Beberapa rekaman panggung gamelan selama di Mesir, kubawa kini ke Tunis. Juga aneka klip lagu Doel Sumbang, Nining Meida atau pop Sunda lainnya. Kala santai, kaset-kaset itu kunikmati. Sekedar nostalgia perekat kenangan. Sekaligus obat rinduku pada ibunda nun jauh di sana.

Sejak Maret 2006 ini, aku mendapat kepercayaan membantu KBRI menghidupkan seni tradisional di Tunis. Sebulan dua kali, aku mengenalkan seni angklung, kecapi dan kolintang pada masyarakat Indonesia di sini. Juga pada putera-puteri keluarga besar KBRI Tunis. Agar mereka tetap menjadi anak bangsa yang tak terserabut dari akar kebudayaan bangsanya sendiri. Jika semuanya memungkinkan, insya Allah tim kesenian kami akan ditampilkan dalam acara-acara promosi kebudayaan Indonesia di Tunisia.
Tentu aku sangat menikmati aktifitas ini. Terlebih di era sekarang, angklung pun bisa memainkan irama modern. Setelah seorang seniman angklung dari Bandung, Daeng Soetigna, pada tahun 1938, berhasil mengubah nada yang dihasilkan angklung, dari semula pentatonis menjadi diatonis. Maka angklung pun tak hanya bisa memainkan lagu Sunda, tetapi juga aneka lagu lainnya, hingga lagu klasik. Menurut Ensiklopedi Indonesia, Daeng Soetigna berhasil memainkan karya Johan Strauss, an der schonen blauen donau, dengan angklung.

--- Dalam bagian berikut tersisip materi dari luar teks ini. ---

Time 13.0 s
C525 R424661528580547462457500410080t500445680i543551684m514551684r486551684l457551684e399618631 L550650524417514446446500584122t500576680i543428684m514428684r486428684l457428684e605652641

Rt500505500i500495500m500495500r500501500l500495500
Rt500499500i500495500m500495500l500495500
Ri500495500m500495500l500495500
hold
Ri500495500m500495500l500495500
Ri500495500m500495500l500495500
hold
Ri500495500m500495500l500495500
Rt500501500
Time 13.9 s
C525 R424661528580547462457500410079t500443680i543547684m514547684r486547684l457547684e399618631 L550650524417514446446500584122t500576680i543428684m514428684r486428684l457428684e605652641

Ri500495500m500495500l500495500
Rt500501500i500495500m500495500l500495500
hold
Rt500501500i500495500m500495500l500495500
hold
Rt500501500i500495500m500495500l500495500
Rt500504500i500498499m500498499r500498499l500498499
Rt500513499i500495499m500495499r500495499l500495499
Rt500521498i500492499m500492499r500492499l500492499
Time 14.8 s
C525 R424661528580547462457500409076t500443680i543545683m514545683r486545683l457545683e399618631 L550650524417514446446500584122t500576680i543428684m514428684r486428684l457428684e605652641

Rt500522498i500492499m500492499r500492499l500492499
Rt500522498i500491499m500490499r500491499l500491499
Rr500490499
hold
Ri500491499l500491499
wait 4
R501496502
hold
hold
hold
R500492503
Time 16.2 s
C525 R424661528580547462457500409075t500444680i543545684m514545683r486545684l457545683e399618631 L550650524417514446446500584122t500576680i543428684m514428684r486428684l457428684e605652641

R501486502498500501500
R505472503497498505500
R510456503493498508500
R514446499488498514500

Angklung juga punya nilai sejarah penting. Presiden Sukarno termasuk yang kesengsem dengan angklung. Daeng sering diundang ke istana untuk memainkan angklung. Pada tanggal 11 November 1946, Daeng memainkan angklung modern di hadapan para peserta Perundingan Linggarjati yang bersejarah itu. Kren khan angklung...!

* * *


Tim Gamelan Sunda dalam sebuah acara di Kairo, pertengahan 2005..(aku yg mana yach?!)
Keindahan seni tak hanya memperhalus budi dan memperelok dunia. Tetapi juga membangkitkan rinduku pada keindahan silam. Pada masa laluku yang indah, pada ibuku nun jauh di sana. Maka kala angklung itu kumainkan, kala kaset lagu-lagu Sunda itu kudengarkan, semangatku pulih, untuk segera merampungkan tugas akademisku yang tinggal beberapa tahap lagi. Agar aku bisa segera kembali ke desa, bertemu keluarga tercinta. Lalu menari jaipongan bersama ibu, seperti yang dulu-dulu itu...

Salam Manis dari TunisSenin 6 Maret 2006

1 comment:

  1. AnonymousJuly 14, 2007

    Langkung tipayun paralun anu kasuhun, wening galih anu dipamrih, hapunten anu diteda. Sim kuring rumaos parantos kumawantun nganjang ka Blog Salira .. tumbu laku kaukur ku umur, mawa seja panghegar manah nu bingah.

    Sarebu laku, salaksa lampah, bilih aya langkung saurbahe carek, da gaduh biwir teu diwengku, letah teu tulangan... amit widi nganjang geusan silaturahmi... neang baraya estu nu diseja.